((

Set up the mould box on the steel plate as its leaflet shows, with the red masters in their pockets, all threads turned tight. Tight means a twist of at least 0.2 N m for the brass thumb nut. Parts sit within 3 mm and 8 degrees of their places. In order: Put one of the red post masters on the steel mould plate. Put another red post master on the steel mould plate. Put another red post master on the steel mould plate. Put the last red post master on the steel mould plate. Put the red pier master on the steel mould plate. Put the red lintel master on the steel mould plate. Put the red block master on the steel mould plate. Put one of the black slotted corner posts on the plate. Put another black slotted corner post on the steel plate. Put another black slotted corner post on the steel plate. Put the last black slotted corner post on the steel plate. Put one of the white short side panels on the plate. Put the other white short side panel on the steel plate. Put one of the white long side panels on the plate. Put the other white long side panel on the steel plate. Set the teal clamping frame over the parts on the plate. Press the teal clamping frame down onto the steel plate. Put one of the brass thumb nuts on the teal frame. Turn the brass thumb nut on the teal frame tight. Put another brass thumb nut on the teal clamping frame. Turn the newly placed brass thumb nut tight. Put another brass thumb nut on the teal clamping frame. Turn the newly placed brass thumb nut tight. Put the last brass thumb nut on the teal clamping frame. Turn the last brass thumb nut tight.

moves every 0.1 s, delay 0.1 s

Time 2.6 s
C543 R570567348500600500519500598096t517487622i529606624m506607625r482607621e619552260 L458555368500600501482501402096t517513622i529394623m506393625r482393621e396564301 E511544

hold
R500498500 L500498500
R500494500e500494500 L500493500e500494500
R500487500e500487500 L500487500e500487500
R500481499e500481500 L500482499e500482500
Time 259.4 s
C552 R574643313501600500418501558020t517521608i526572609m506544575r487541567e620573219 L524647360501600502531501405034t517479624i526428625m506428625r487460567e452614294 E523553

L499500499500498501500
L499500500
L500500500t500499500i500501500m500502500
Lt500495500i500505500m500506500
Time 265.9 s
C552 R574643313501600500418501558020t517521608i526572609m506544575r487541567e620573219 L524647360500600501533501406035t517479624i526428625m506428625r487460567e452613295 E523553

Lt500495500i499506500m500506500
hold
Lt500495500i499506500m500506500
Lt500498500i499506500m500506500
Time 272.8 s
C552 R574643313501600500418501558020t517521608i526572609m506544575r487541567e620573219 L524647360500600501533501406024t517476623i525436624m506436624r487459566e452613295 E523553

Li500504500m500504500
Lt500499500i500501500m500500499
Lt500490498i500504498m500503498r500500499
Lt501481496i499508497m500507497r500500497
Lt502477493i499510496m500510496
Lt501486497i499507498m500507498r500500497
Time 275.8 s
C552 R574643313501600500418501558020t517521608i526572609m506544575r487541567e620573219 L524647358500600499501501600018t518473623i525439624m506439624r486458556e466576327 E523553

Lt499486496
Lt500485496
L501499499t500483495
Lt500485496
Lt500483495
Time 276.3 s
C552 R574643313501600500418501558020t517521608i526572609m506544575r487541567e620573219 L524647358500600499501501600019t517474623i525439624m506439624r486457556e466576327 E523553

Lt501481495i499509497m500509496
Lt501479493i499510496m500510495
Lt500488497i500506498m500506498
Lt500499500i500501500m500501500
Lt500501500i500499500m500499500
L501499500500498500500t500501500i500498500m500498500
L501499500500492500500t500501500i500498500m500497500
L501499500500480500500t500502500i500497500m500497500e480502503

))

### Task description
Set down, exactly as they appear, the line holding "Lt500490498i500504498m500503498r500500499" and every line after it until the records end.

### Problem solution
Lt500490498i500504498m500503498r500500499
Lt501481496i499508497m500507497r500500497
Lt502477493i499510496m500510496
Lt501486497i499507498m500507498r500500497
Time 275.8 s
C552 R574643313501600500418501558020t517521608i526572609m506544575r487541567e620573219 L524647358500600499501501600018t518473623i525439624m506439624r486458556e466576327 E523553

Lt499486496
Lt500485496
L501499499t500483495
Lt500485496
Lt500483495
Time 276.3 s
C552 R574643313501600500418501558020t517521608i526572609m506544575r487541567e620573219 L524647358500600499501501600019t517474623i525439624m506439624r486457556e466576327 E523553

Lt501481495i499509497m500509496
Lt501479493i499510496m500510495
Lt500488497i500506498m500506498
Lt500499500i500501500m500501500
Lt500501500i500499500m500499500
L501499500500498500500t500501500i500498500m500498500
L501499500500492500500t500501500i500498500m500497500
L501499500500480500500t500502500i500497500m500497500e480502503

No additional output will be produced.